Q: What is a whistleblower and how does a journalist work with one?

A:

A whistleblower is a person who reveals information about wrongdoing in an organization. Usually, they are an employee or former employee who speaks out at considerable personal and professional risk. They play a critical role in keeping institutions honest and accountable.

Although whistleblowers are rare, they are powerful sources for uncovering corruption in businesses and government. Their impact can be significant and felt widely, from Deep Throat providing clues about the Watergate scandal to former employees of the tech startup Theranos revealing that the company was putting its customers’ health at risk. 

The reporter who broke the Theranos story, John Carreyrou, recently spoke at the Craig Newmark CUNY School of Journalism, along with whistleblower Erika Cheung.
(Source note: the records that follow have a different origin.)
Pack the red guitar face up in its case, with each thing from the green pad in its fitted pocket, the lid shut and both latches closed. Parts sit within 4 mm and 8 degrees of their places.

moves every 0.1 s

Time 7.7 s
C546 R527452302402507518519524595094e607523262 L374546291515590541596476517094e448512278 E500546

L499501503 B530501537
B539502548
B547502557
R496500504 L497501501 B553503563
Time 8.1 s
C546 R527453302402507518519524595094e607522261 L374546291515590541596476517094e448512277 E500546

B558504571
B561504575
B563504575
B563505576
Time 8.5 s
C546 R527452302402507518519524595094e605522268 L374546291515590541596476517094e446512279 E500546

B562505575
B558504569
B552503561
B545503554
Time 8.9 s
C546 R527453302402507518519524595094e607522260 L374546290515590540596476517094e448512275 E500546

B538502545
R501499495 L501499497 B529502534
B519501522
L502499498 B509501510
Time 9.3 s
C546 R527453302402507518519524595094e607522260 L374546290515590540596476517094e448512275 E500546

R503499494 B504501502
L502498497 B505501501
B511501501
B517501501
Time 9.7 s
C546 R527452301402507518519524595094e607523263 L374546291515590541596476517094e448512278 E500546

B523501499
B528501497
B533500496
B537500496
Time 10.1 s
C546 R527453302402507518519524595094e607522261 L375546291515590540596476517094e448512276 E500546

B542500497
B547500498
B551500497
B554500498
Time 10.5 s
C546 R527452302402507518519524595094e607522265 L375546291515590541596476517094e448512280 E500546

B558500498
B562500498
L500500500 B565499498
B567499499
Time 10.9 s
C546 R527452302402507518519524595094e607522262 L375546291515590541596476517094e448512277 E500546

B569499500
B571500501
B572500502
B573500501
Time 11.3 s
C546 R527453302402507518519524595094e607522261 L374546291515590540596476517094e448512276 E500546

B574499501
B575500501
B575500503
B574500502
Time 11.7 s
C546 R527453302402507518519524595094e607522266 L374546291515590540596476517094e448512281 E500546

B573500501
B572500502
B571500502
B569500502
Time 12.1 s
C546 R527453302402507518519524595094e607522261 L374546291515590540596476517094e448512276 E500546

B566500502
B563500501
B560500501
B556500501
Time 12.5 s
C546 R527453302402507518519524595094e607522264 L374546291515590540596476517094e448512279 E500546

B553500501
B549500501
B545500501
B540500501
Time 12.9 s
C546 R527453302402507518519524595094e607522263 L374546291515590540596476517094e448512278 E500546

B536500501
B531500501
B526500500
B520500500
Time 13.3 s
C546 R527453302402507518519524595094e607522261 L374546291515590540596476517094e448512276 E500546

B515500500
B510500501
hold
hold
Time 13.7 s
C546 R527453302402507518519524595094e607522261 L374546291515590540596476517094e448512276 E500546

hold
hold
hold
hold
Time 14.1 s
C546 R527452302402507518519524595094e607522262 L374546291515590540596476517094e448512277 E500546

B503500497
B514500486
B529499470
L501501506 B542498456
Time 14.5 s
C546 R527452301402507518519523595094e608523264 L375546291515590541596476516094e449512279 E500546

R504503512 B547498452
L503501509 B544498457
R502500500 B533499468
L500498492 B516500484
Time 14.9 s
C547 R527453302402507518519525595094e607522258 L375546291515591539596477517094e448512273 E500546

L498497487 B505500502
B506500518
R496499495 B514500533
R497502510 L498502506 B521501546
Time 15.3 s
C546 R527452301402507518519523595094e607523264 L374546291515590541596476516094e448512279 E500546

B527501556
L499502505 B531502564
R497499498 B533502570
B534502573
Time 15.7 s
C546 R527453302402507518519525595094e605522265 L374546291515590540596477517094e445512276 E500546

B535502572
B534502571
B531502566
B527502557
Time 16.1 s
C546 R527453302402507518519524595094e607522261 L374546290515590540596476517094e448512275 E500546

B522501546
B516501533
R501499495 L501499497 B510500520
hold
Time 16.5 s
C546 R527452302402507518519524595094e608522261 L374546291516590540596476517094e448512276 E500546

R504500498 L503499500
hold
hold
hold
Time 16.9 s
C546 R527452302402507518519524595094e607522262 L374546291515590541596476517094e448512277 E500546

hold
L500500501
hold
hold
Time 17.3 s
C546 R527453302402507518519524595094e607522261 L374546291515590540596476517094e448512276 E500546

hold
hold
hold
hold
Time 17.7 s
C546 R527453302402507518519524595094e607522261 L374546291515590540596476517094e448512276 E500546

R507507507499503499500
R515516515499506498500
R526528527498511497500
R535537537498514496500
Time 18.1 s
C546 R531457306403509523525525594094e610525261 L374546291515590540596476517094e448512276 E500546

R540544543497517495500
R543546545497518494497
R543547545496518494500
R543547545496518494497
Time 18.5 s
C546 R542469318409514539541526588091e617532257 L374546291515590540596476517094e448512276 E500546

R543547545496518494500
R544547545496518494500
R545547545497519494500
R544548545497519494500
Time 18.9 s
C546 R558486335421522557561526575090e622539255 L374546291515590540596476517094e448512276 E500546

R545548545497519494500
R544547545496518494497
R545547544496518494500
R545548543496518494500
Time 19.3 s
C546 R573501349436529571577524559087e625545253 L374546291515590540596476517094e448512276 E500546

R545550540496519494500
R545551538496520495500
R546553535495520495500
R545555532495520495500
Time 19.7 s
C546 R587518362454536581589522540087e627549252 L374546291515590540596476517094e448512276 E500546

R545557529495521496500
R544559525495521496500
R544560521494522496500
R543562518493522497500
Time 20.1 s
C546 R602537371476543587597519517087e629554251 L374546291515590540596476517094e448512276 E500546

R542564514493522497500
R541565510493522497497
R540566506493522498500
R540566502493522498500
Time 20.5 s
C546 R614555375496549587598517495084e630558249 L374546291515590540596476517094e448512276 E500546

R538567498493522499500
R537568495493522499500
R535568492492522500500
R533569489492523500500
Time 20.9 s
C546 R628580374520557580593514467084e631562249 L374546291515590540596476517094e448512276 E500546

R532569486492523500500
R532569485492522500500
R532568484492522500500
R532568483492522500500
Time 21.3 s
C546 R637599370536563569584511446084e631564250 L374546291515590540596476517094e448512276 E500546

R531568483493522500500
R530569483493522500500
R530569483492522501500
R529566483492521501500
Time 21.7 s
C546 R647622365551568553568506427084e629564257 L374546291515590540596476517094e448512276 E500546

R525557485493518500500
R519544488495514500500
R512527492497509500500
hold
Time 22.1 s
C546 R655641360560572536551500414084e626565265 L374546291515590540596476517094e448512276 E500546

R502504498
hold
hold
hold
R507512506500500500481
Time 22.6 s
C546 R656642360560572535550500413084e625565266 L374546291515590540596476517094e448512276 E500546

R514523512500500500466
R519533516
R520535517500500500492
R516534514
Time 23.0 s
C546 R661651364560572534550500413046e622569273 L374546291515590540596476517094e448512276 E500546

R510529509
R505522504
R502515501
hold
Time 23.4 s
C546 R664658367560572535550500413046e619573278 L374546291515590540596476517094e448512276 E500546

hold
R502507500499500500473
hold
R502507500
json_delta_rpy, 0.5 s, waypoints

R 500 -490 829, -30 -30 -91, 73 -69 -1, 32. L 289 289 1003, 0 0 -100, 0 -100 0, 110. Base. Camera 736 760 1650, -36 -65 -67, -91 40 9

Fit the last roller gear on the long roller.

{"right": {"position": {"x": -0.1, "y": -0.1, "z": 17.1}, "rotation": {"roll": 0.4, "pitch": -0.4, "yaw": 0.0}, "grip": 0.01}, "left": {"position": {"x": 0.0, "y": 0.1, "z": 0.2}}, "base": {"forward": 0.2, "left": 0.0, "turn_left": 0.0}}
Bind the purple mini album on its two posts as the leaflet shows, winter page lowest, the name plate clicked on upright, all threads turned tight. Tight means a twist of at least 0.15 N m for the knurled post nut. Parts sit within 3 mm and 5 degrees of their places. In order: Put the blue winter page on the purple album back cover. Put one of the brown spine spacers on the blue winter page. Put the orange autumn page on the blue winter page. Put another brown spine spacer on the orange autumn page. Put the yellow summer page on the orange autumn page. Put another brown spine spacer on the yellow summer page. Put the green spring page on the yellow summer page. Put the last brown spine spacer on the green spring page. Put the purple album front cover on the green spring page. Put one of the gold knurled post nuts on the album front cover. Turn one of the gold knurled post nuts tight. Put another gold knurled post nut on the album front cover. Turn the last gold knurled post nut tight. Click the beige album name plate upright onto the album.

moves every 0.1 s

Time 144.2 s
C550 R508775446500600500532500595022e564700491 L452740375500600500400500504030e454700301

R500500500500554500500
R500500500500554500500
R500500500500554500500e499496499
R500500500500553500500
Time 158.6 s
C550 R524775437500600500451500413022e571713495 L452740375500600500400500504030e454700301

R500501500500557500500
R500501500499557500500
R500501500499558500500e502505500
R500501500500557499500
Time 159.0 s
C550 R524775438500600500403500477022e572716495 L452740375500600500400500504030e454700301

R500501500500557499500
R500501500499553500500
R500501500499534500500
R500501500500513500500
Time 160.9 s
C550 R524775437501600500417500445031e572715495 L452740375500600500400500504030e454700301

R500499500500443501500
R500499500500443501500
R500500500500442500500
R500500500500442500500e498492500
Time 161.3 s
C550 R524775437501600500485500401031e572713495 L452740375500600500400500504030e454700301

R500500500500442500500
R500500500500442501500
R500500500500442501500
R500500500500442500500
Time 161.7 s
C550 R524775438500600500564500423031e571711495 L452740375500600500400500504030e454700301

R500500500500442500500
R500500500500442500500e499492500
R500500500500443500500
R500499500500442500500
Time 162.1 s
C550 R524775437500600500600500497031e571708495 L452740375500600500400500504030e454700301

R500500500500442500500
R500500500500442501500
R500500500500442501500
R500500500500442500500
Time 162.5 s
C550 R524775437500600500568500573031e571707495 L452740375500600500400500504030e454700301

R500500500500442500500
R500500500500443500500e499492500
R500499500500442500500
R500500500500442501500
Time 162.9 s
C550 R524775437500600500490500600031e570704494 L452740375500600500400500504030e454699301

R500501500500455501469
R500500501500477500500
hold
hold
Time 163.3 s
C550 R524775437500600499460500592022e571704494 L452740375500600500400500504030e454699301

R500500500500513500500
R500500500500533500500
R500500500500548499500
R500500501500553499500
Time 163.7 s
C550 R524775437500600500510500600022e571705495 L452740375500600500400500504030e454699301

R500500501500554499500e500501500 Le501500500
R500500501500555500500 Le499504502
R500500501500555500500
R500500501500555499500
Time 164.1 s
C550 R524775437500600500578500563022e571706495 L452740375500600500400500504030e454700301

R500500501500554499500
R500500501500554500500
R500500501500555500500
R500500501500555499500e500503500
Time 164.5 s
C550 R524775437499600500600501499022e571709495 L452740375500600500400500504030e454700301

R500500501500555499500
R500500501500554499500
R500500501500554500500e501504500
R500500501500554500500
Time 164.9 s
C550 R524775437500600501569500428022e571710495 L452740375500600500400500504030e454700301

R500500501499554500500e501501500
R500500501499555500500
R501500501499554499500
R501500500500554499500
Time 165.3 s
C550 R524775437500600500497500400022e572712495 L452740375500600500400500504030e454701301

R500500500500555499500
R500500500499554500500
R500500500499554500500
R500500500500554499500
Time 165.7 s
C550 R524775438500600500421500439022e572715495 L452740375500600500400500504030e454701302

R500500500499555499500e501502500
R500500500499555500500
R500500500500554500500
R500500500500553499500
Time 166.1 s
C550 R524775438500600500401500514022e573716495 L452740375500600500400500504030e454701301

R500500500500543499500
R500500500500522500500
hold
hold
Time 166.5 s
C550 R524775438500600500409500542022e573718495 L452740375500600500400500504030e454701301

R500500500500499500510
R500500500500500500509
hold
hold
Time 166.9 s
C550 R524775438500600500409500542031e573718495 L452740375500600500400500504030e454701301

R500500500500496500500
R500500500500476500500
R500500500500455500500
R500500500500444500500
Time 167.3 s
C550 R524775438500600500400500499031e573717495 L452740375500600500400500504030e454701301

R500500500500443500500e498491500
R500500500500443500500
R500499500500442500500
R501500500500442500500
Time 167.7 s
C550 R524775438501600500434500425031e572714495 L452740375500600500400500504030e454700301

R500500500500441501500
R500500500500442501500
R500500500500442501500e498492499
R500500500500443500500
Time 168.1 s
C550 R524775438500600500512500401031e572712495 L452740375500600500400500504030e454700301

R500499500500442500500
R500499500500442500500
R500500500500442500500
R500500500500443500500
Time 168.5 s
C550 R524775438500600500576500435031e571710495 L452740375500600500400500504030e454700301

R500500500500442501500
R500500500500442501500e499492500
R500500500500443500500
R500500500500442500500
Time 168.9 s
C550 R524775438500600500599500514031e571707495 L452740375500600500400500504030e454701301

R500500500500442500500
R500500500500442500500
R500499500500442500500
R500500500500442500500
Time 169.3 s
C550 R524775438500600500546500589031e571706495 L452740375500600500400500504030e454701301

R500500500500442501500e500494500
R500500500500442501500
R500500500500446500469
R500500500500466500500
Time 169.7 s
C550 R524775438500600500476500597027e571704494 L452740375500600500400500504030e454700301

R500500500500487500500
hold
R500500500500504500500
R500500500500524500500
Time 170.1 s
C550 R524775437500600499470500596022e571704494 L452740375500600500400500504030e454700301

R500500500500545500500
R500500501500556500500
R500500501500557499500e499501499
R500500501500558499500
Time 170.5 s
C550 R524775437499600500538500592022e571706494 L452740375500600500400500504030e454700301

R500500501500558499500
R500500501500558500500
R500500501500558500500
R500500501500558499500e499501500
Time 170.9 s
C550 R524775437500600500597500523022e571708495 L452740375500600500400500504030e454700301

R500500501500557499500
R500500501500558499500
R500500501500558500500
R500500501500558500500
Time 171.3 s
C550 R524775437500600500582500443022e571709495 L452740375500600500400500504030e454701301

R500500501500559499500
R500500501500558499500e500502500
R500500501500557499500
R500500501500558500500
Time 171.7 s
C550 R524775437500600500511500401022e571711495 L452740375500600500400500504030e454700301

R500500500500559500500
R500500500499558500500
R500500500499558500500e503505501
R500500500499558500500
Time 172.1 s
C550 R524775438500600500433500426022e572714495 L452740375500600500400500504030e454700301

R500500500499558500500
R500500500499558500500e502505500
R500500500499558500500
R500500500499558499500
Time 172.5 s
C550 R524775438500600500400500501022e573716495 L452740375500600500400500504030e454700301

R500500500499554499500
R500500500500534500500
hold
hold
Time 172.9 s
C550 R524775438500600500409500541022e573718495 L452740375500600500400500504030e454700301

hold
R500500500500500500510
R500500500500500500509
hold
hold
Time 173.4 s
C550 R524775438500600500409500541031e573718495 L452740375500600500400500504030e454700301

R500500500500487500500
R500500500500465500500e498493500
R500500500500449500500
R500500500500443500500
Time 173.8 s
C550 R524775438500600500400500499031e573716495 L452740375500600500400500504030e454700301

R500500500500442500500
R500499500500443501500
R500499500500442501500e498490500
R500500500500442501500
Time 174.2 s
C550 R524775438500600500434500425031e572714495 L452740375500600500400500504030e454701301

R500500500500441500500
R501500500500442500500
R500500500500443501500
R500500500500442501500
They broke down the relationship between reporter and whistleblower, and how they agreed to protect her anonymity. 

Carreyrou, then an investigative reporter at the Wall Street Journal, had been working on a story about the buzzy medical technology company for months. 

He had read other articles about Theranos that included intriguing details. He also got a tip from someone in the blood testing industry that he wanted to follow up on. The company claimed it could perform multiple medical tests using only a single drop of blood, but there were questions about how its technology worked and whether the results were accurate. 

Carreyrou sent emails and LinkedIn messages to employees and former employees, but most didn’t want to talk. Many of them had signed non-disclosure agreements (NDAs) with Theranos. He did get one insider to speak to him under the condition of anonymity, but a single anonymous source wasn’t enough for a story. He needed someone else to corroborate the account. “There was no way the Wall Street Journal was going to publish this investigation with one anonymous source,”  Carreyrou said. 

But that source gave him some names of other people who might be willing to talk, and one of them was Cheung, who had recently left Theranos for another job. 

He called her in May 2015 and made his pitch: He knew she signed an NDA and people associated with Theranos were afraid to talk, but he also knew things were going on at Theranos that were endangering its customers. 

Cheung recounted that first phone call: Carreyrou had called her new workplace, and she was brought into her CFO’s office to take the call. She was about 23 years old and recalled feeling scared, but also relieved that she might be able to tell her story. 

“When I got that call, it was like a breath of fresh air,” Cheung said.  They agreed to meet at a small bar in Berkeley, California. Once there, the journalist laid out the ground rules. 

Carreyrou says he typically explains to sources the different ways they can speak to him: On the record means he can publish anything they say with attribution to their name; off the record means he can’t quote them at all; and on background means he can use the information and quote them but can’t publish their name. 

Cheung explained that she agreed to speak to him on background to maintain her anonymity. “That was very, very important to me,” she said. “I do remember that being very clearly explained to me.”

She had done her research on Carreyrou, too. She spoke to other former colleagues about him and looked him up online, seeing that he had won two Pulitzer Prizes.  “This seems like the right person to discuss this with,” she remembered thinking. 

Over the following months, the journalist and source went to great lengths to keep her identity a secret. They avoided sending emails, which could be subpoenaed, and Cheung described using burner phones to call Carreyrou.  But attorneys for Theranos had deduced she was likely a source. They had her followed, parked outside of a house where she was staying temporarily and sent her threatening letters. 

Carreyrou gave her the name of an attorney, who provided legal advice. Since then, The Signals Network, a non-profit group, has been established to provide legal, financial and media relations support to whistleblowers.  The Signals Network helps whistleblowers without compromising the relationship between the journalist and the source.  Although Carreyrou had agreed to keep Cheung’s identity secret, her cover was later blown when she gave a deposition in the Theranos case that was filed in the public record. She has since spoken publicly about her experience. 

Their story ends on an unusually successful note: Carreyrou published a series of stories on the Theranos scandal in the Wall Street Journal and won awards for his reporting.

Founder Elizabeth Holmes was convicted of fraud and sentenced to 11 years in federal prison. Carreyrou went on to write a book called “Bad Blood” that reads like a thriller, and Cheung became executive director of the nonprofit Ethics in Entrepreneurship.